Abstract
Inflammatory myofibroblastic tumours (IMTs), also known as inflammatory pseudotumours, include a diverse group of lesions characterised by inflammatory cell infiltration and variable fibrotic responses. Their occurrence in the breast is unusual. We present a case of an IMT of the breast in a 46-year-old woman who complained of a breast mass with palpable axillary lymph node. The initial clinical diagnosis was breast cancer, and the patient underwent a conservative excision with apparently negative margins and an axillary lymph node excisional biopsy. A histopathological examination showed the presence of myofibroblastic spindle cells with mixed inflammatory infiltrates, and the pathological diagnosis was IMT. Significantly, the case we present here is unique in showing anaplastic lymphoma kinase 1 (ALK1) overexpression and ALK1 gene amplification in IMT of the breast. Therefore, our case suggests that ALK1 gene amplification in IMT of the breast has important diagnostic and therapeutic implications.
Background
Inflammatory myofibroblastic tumour (IMT) is a rare lesion of unknown aetiology. IMT is classified as soft-tissue tumour by the WHO and defined as ‘a tumour composed of differentiated myofibroblastic spindle cells usually accompanied by numerous plasma cells and/or lymphocytes’.1 IMT has been reported in several anatomical sites.
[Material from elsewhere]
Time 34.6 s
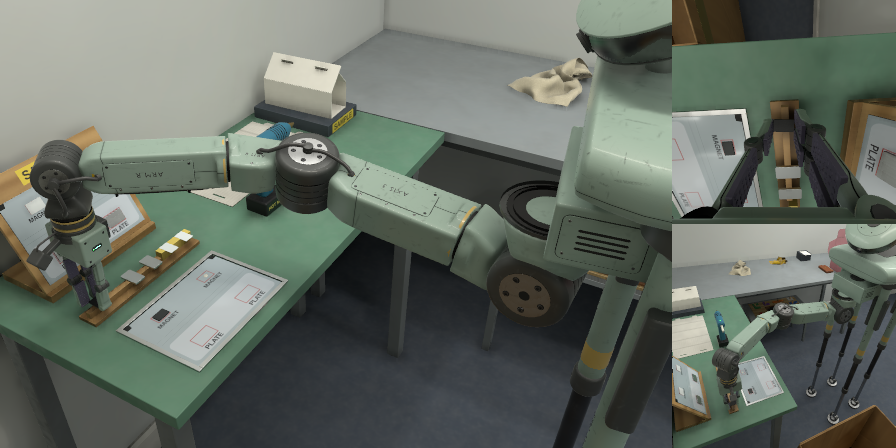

Although the lung is the most common site where IMT occurs, IMT also occurs in extrapulmonary anatomical locations including the mesentery, genitourinary system, retroperitoneum, gastrointestinal tract, liver, upper respiratory tract, mediastinum, central nervous system and pelvis.2 Notably, IMT occurs in the breast with no more than 15 cases reported in the literature so far. Owing to its rare occurrence, IMT in the breast is frequently overlooked by the physician, and is potentially overdiagnosed as a malignancy both clinically and pathologically. In this study, we reported an unusual case of IMT arising from the breast with anaplastic lymphoma kinase 1 (ALK1) overexpression, and described the clinical features, radiological and histopathological findings and treatment outcomes. Finally, we discussed the diagnostic features.
Case presentation
A 46-year-old Chinese woman presented with a tender breast mass only by physical examination for 2 days. She denied any history of trauma and long-term medication. There was nothing particular about her family history and social history. She gave birth to one boy and abortion once. Her medical history was unremarkable except for a pelvic inflammation which was diagnosed by a traditional Chinese physician. She took traditional Chinese drugs for a week but she could not remember the specific names of those drugs.
Differential diagnosis
Her physical examination revealed a small, firm, mobile, nontender mass at the upper outer quadrant of the right breast and a palpable lymph node in the right axilla. There was no inflammatory change in this area. The left breast was normal and there was no palpable nodule in the left axilla. Mammography showed the presence of a mass with a diameter of 1 cm, suspicious for malignancy in the upper outer quadrant of the right breast (figure 1). Clinically, the mass was diagnosed as a malignant tumour. Considering that the mass was too small, we decided to perform an excisional biopsy instead of ultrasound-guided core needle biopsy.
Figure 1.
Axial (A) and coronal (B) mammography of the right breast showing a soft tissue mass (arrows) in the external upper quadrant.
Treatment
The circumscribed lesion was excised for frozen section during operation. By pathological examination, the frozen section was diagnosed as carcinoma sarcomatodes. Then, extended excision was performed for a negative margin. The palpable lymph nodes in the right axilla also underwent excisional biopsy and the frozen section was confirmed to have chronic inflammation.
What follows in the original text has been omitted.